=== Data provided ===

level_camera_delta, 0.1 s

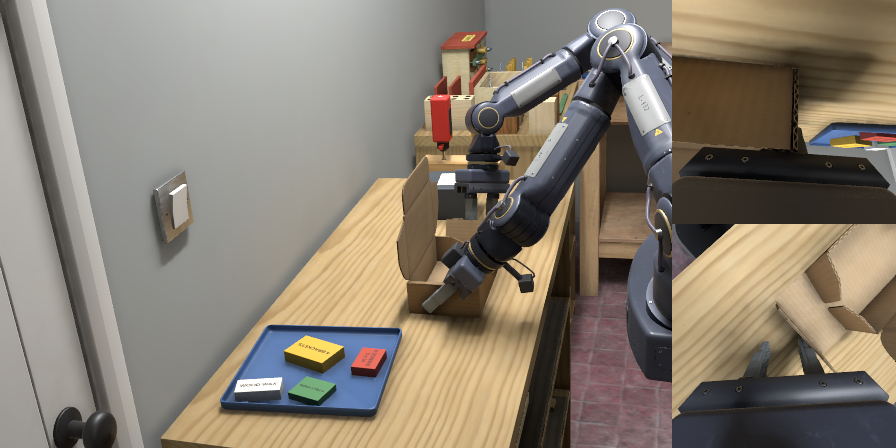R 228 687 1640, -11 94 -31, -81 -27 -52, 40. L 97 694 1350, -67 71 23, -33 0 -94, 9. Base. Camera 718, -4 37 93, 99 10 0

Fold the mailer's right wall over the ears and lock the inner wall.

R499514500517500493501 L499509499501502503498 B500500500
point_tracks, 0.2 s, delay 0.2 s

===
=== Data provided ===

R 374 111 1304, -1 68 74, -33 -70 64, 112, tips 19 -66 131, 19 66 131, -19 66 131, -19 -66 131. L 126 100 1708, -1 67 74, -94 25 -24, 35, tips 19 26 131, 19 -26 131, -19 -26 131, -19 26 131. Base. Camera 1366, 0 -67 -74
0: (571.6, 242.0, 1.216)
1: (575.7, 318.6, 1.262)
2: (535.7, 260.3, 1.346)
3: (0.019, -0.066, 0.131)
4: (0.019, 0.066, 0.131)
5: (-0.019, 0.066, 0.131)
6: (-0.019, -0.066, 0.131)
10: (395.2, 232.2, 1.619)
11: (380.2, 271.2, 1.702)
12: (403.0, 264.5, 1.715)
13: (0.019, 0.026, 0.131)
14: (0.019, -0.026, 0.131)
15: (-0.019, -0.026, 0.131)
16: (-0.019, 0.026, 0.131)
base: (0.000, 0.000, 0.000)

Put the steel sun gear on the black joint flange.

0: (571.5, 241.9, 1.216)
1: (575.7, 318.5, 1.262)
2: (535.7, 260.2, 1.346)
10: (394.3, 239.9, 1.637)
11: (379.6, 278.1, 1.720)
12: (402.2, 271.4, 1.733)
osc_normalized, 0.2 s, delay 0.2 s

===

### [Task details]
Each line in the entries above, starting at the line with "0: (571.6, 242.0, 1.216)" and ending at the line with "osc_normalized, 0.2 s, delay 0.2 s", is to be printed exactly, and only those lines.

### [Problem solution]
0: (571.6, 242.0, 1.216)
1: (575.7, 318.6, 1.262)
2: (535.7, 260.3, 1.346)
3: (0.019, -0.066, 0.131)
4: (0.019, 0.066, 0.131)
5: (-0.019, 0.066, 0.131)
6: (-0.019, -0.066, 0.131)
10: (395.2, 232.2, 1.619)
11: (380.2, 271.2, 1.702)
12: (403.0, 264.5, 1.715)
13: (0.019, 0.026, 0.131)
14: (0.019, -0.026, 0.131)
15: (-0.019, -0.026, 0.131)
16: (-0.019, 0.026, 0.131)
base: (0.000, 0.000, 0.000)

Put the steel sun gear on the black joint flange.

0: (571.5, 241.9, 1.216)
1: (575.7, 318.5, 1.262)
2: (535.7, 260.2, 1.346)
10: (394.3, 239.9, 1.637)
11: (379.6, 278.1, 1.720)
12: (402.2, 271.4, 1.733)
osc_normalized, 0.2 s, delay 0.2 s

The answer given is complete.